Пусть теперь Глеб нюхает любовницу, а не меня.
***
Поздним вечером, когда, наконец, дети уже легли спать, появляется возможность спокойно поговорить с мамой. Судя по ее взгляду, этого момента она ждала целый день.
— Я подам на развод с Глебом. Мы можем пожить у тебя?
Глава 10
Она
Мне кажется, мама не удивлена. Этот день многое ей рассказал, плюс она не глупая и по моему поведению поняла многое. Но все же, я ловлю в ее глазах сожаление. Она искренне хочет мне счастья.
— Я надеялась, что до этого не дойдет, — вздыхает. — Надеялась, что ты мою судьбу не повторишь и тебе не придется ни воевать с мужем, ни растить детей одной. Уверена, что не поспешила с выводами?
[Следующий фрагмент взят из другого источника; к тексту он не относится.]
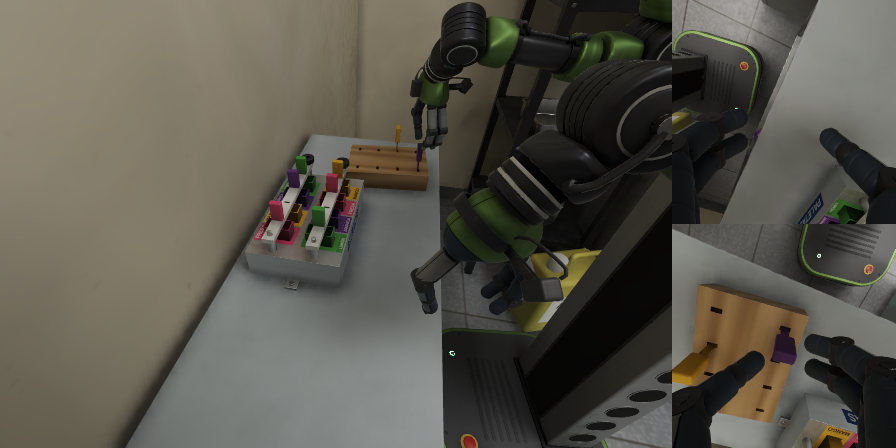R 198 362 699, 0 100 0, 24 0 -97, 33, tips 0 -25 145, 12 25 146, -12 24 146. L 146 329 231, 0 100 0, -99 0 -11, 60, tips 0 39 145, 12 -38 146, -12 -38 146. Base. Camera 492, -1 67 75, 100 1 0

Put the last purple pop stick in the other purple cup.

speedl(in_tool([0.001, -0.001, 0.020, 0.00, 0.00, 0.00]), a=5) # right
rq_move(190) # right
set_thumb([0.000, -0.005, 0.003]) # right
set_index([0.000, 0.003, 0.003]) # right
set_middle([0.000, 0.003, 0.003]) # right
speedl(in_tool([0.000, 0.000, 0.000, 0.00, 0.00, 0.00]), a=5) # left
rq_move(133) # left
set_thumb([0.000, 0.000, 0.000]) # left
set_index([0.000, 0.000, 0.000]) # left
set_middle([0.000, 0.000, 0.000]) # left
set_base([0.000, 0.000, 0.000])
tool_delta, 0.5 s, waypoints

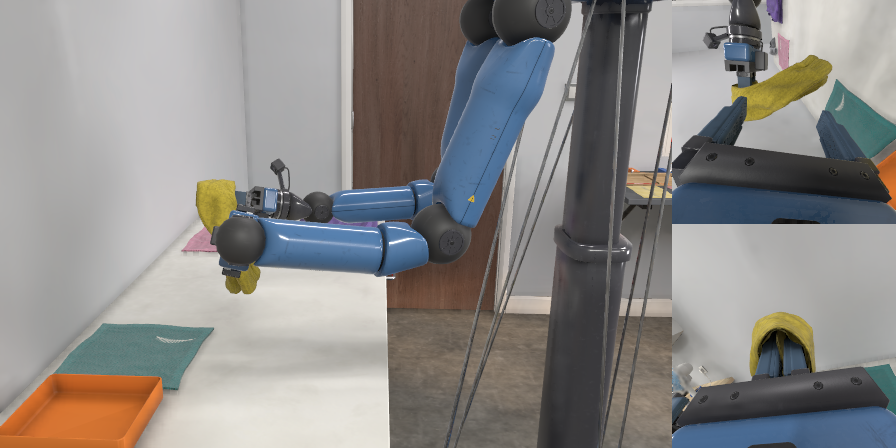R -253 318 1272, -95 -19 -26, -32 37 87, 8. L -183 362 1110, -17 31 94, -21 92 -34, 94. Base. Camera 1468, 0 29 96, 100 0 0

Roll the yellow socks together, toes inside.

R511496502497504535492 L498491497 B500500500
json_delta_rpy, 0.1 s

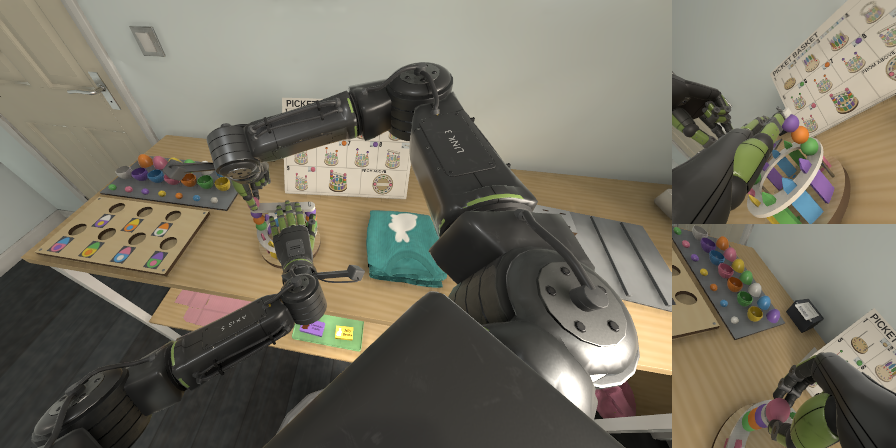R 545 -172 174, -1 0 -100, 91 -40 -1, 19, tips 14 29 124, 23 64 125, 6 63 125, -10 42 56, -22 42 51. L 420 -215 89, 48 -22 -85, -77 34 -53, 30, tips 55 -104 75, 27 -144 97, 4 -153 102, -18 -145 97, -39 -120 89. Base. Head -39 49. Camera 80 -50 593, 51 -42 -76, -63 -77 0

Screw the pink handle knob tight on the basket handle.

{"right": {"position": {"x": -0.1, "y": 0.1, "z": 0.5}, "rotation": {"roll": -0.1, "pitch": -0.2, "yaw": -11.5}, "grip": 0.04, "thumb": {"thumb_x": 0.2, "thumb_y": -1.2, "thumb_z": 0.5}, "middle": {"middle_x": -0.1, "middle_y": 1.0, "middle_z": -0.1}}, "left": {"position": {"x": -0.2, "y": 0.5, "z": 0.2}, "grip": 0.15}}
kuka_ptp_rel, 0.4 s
— Не поспешила ли я? Да я в тот же самый день… Должна была заявить, при всех, что будет развод. Кем он меня выставил? — бросаю с обидой и болью.
— Маша — точно его любовница? Странно это все как-то... И про друга какого-то слышу впервые. Я не понимаю, как… Что стряслось? Почему? У вас же все хорошо было.
— Хорошо, но скучно. А еще Глеб теперь не видит смысла в праведной жизни, сам мне сказал. И, когда я ругалась, он ни разу не опроверг, что Маша — не его любовница. Да о чем говорить, мама! У меня есть глаза, есть уши. Эта сучка приперлась в дом хозяйкой положения… И на похоронах, тьфу…. Глеб в самый последний момент горсть земли бросил, когда уже закапывали. До этого со своей шлюхой на глазах у всех нянчился…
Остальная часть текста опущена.